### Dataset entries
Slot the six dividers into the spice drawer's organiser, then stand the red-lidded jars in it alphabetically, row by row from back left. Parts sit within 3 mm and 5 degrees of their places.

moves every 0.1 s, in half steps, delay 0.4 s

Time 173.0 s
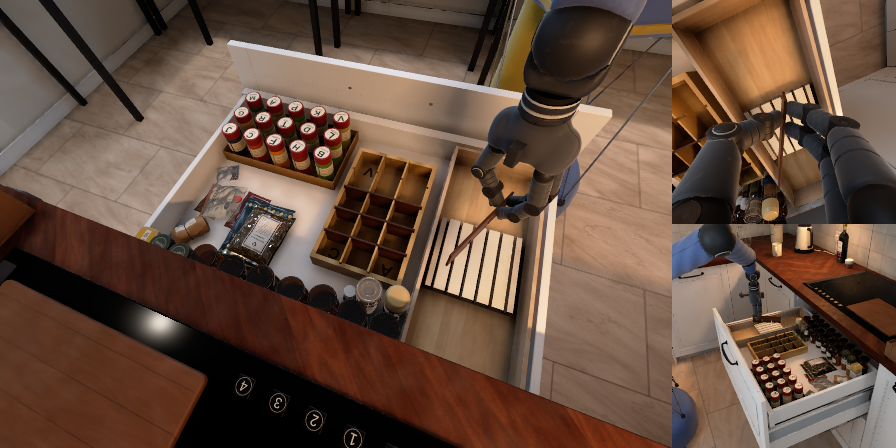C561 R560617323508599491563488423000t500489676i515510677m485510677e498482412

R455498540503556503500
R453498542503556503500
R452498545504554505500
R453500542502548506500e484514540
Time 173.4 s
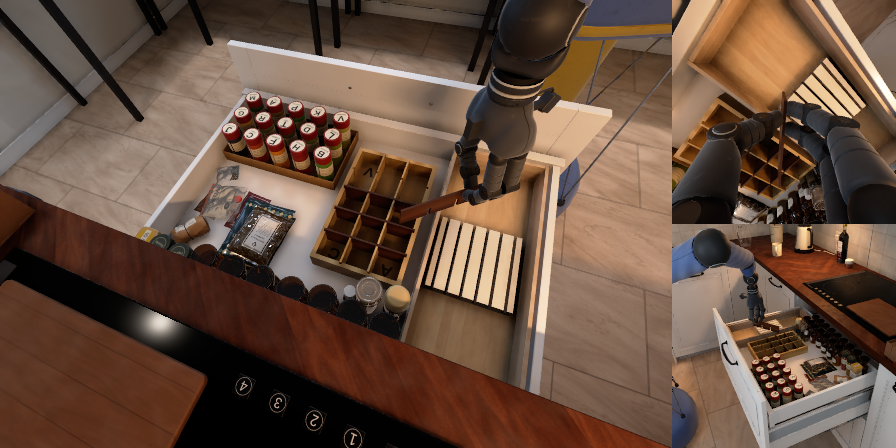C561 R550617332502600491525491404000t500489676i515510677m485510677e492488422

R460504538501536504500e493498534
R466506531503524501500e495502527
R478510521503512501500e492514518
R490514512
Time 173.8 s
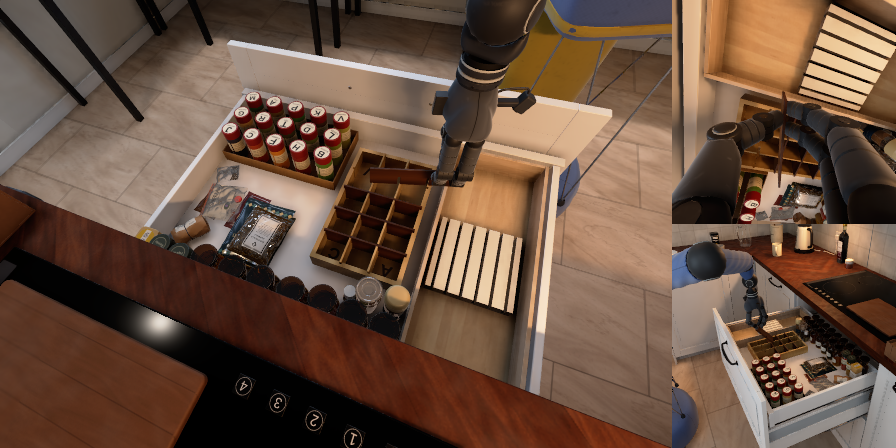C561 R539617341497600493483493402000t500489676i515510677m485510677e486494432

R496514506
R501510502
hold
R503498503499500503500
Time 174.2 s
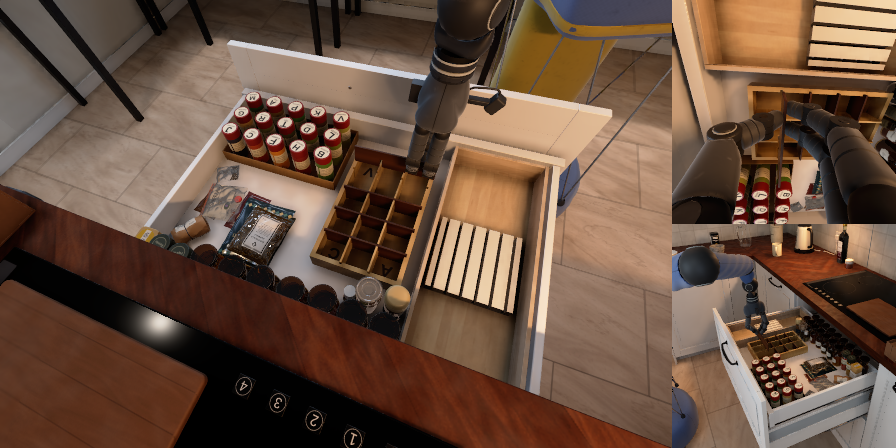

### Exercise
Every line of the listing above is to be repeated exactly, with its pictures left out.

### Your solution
Slot the six dividers into the spice drawer's organiser, then stand the red-lidded jars in it alphabetically, row by row from back left. Parts sit within 3 mm and 5 degrees of their places.

moves every 0.1 s, in half steps, delay 0.4 s

Time 173.0 s
C561 R560617323508599491563488423000t500489676i515510677m485510677e498482412

R455498540503556503500
R453498542503556503500
R452498545504554505500
R453500542502548506500e484514540
Time 173.4 s
C561 R550617332502600491525491404000t500489676i515510677m485510677e492488422

R460504538501536504500e493498534
R466506531503524501500e495502527
R478510521503512501500e492514518
R490514512
Time 173.8 s
C561 R539617341497600493483493402000t500489676i515510677m485510677e486494432

R496514506
R501510502
hold
R503498503499500503500
Time 174.2 s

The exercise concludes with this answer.